Supply chain factors, investment decisions and how the new government will play a key role in manufacturing in the near future.
Many industries will study how to recover from COVID-19-related issues for most of 2021. Although the manufacturing industry has undoubtedly been affected by the pandemic, the labor force has been drastically reduced, and the GDP growth rate of the manufacturing industry is expected to drop by -5.4% in 2021, but there is still reason to remain optimistic. For example, interruptions in the supply chain can be very beneficial; interruptions force manufacturers to increase efficiency.
Historically, the US manufacturing industry has invested heavily in technology, most of which are geared towards automation. Since the 1960s, the number of workers in the manufacturing industry has decreased by about a third. Nevertheless, due to the aging of the population and the emergence of roles that need to adapt to technological challenges, a global labor investment movement may occur in 2021.

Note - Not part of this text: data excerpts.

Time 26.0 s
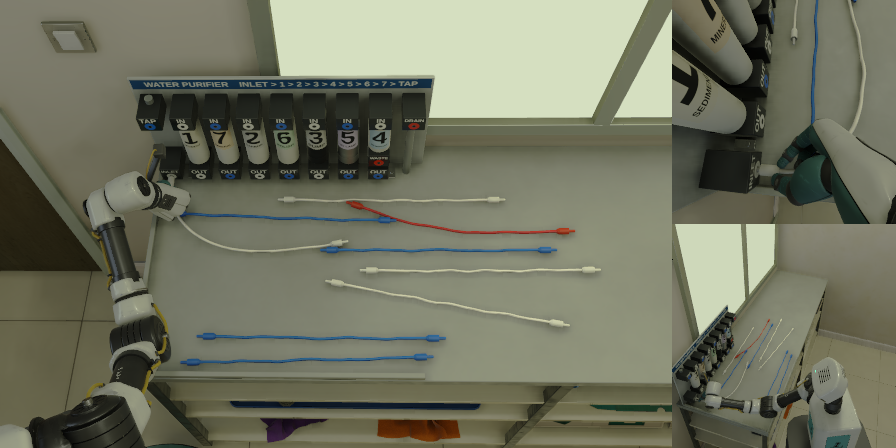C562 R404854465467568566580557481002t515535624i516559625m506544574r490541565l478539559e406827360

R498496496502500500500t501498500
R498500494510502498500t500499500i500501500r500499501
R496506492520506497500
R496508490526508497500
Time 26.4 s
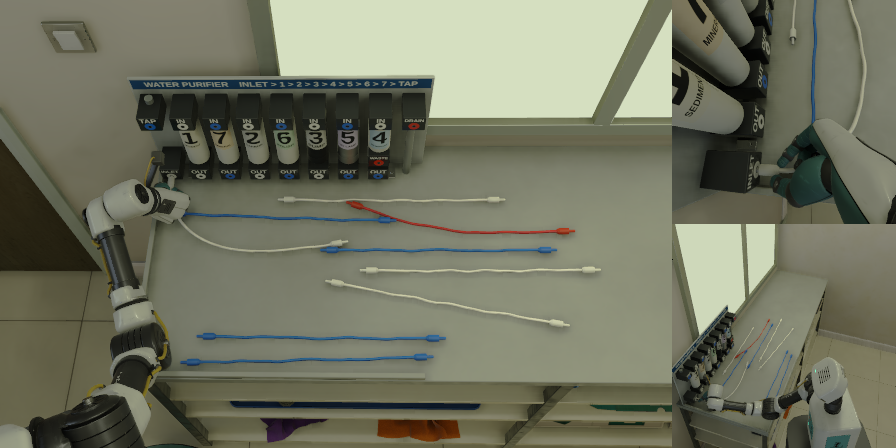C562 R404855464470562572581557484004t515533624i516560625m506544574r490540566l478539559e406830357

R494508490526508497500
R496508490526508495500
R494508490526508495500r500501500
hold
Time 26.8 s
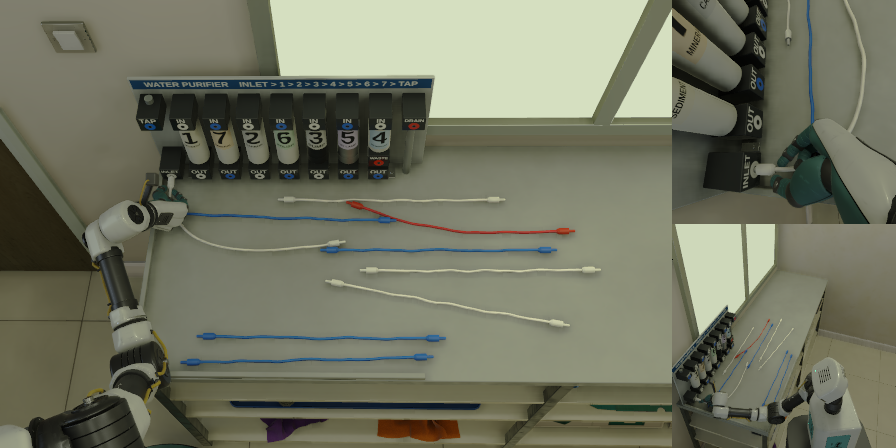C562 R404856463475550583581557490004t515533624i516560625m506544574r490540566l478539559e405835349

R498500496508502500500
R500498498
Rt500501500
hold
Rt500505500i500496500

Although the transformation is imminent, the enthusiasm of corporate executives is undeniable. According to a recent Deloitte poll, 63% of them are somewhat or very optimistic about the outlook for this year. Let’s take a look at the specific aspects of manufacturing that will change in 2021.
As the continuing pandemic continues to disrupt the supply chain, manufacturers will have to reassess their global production footprint. This may lead to more emphasis on local sourcing. For example, China currently produces 48% of the world’s steel, but this situation may change as more countries hope to obtain supplies closer to their country.

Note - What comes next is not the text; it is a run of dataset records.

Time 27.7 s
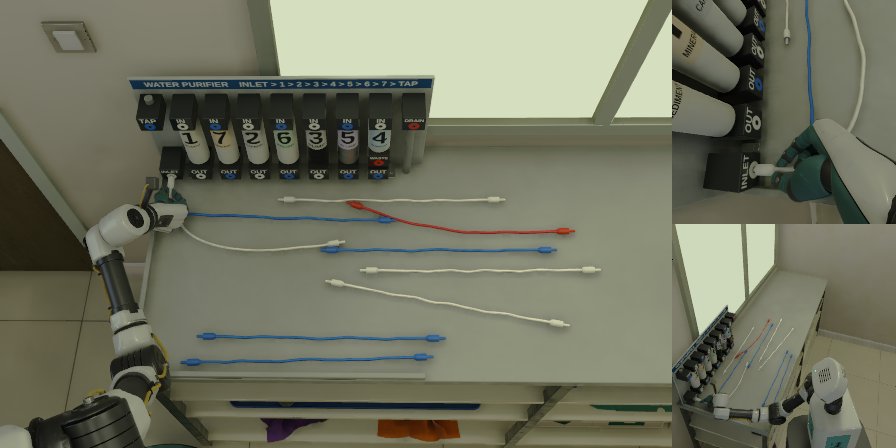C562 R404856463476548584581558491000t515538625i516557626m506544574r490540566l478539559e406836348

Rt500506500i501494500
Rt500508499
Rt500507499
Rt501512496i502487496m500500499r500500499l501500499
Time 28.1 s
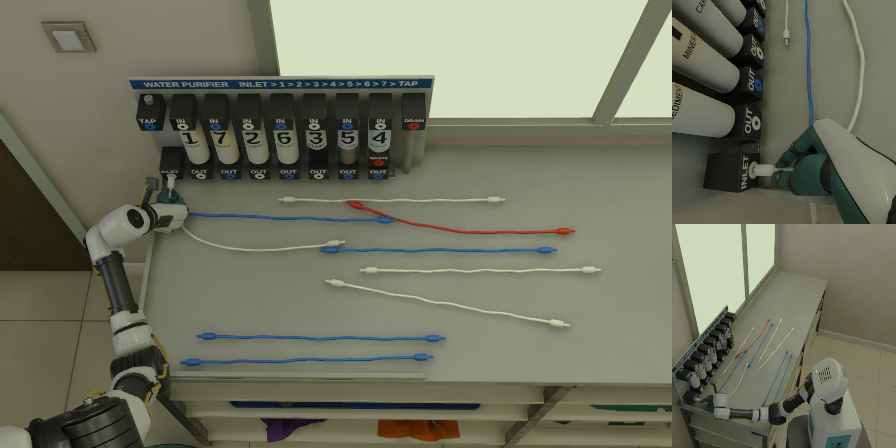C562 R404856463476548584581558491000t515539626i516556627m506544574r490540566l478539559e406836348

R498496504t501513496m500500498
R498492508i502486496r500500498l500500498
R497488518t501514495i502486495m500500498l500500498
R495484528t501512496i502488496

In fact, a recent study shows that 33% of supply chain leaders either move part of their business out of China or plan to move it out in the next two to three years.
The United States has some natural steel resources, and some manufacturers are seeking to move production closer to these steel mines. This movement may not become an international or even national trend, but because the consistency of the supply chain is questioned, and metals are more difficult to transport than consumer goods, this must be a consideration for some manufacturers.

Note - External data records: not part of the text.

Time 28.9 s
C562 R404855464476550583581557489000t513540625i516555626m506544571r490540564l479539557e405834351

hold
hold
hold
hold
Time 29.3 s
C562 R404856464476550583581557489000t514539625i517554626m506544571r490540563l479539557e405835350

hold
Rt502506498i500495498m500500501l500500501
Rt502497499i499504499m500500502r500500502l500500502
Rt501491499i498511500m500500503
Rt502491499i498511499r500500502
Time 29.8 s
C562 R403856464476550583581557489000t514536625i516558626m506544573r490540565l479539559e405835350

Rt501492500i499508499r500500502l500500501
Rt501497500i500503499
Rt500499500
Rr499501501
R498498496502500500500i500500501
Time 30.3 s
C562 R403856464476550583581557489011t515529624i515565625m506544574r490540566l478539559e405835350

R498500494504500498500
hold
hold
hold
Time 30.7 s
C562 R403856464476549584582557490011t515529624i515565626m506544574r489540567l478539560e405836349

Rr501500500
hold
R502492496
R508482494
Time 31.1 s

Manufacturers are also responding to rapidly changing market demands, which may require recalibration of supply networks. COVID-19 has brought the communication needs within the supply chain into the focus of attention. Manufacturers may have to find alternative suppliers or agree on different processes with existing suppliers to ensure smooth delivery. Digital supply networks will be the basis for this: through real-time updates, they can bring unprecedented transparency even in chaotic conditions.
As mentioned above, the manufacturing industry has always attached great importance to technology investment. However, we can expect that in the next five to ten years, the proportion of funds invested in labor education will become higher and higher. As the workforce ages, there is great pressure to fill vacant positions. This means that highly skilled workers are very precious-factories must not only retain employees, but also train them appropriately to adapt to technological changes.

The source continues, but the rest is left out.